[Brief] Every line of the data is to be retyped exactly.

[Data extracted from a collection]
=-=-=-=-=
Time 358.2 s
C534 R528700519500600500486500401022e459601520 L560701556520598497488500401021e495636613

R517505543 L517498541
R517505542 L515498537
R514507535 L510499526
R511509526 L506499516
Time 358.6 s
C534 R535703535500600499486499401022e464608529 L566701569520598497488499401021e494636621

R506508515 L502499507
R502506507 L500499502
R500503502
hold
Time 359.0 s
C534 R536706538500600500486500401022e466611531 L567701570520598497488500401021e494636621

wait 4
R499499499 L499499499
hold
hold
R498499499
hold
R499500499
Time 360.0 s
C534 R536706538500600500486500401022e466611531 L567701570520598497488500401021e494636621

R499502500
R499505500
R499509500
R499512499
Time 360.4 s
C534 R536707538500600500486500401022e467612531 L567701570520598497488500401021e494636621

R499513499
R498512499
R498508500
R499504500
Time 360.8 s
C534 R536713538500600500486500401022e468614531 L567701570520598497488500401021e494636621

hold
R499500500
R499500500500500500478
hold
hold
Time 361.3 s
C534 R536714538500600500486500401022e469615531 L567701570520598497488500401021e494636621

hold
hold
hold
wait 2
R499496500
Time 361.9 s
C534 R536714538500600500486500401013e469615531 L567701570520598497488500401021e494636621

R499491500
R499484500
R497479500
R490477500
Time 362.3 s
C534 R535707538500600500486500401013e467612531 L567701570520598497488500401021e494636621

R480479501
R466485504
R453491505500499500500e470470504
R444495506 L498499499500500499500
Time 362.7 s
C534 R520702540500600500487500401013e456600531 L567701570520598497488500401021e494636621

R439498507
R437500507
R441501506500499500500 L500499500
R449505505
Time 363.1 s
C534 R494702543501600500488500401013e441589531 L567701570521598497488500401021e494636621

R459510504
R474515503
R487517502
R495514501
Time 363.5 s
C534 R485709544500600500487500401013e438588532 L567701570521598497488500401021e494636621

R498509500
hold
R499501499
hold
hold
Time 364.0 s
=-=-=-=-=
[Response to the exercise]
Time 358.2 s
C534 R528700519500600500486500401022e459601520 L560701556520598497488500401021e495636613

R517505543 L517498541
R517505542 L515498537
R514507535 L510499526
R511509526 L506499516
Time 358.6 s
C534 R535703535500600499486499401022e464608529 L566701569520598497488499401021e494636621

R506508515 L502499507
R502506507 L500499502
R500503502
hold
Time 359.0 s
C534 R536706538500600500486500401022e466611531 L567701570520598497488500401021e494636621

wait 4
R499499499 L499499499
hold
hold
R498499499
hold
R499500499
Time 360.0 s
C534 R536706538500600500486500401022e466611531 L567701570520598497488500401021e494636621

R499502500
R499505500
R499509500
R499512499
Time 360.4 s
C534 R536707538500600500486500401022e467612531 L567701570520598497488500401021e494636621

R499513499
R498512499
R498508500
R499504500
Time 360.8 s
C534 R536713538500600500486500401022e468614531 L567701570520598497488500401021e494636621

hold
R499500500
R499500500500500500478
hold
hold
Time 361.3 s
C534 R536714538500600500486500401022e469615531 L567701570520598497488500401021e494636621

hold
hold
hold
wait 2
R499496500
Time 361.9 s
C534 R536714538500600500486500401013e469615531 L567701570520598497488500401021e494636621

R499491500
R499484500
R497479500
R490477500
Time 362.3 s
C534 R535707538500600500486500401013e467612531 L567701570520598497488500401021e494636621

R480479501
R466485504
R453491505500499500500e470470504
R444495506 L498499499500500499500
Time 362.7 s
C534 R520702540500600500487500401013e456600531 L567701570520598497488500401021e494636621

R439498507
R437500507
R441501506500499500500 L500499500
R449505505
Time 363.1 s
C534 R494702543501600500488500401013e441589531 L567701570521598497488500401021e494636621

R459510504
R474515503
R487517502
R495514501
Time 363.5 s
C534 R485709544500600500487500401013e438588532 L567701570521598497488500401021e494636621

R498509500
hold
R499501499
hold
hold
Time 364.0 s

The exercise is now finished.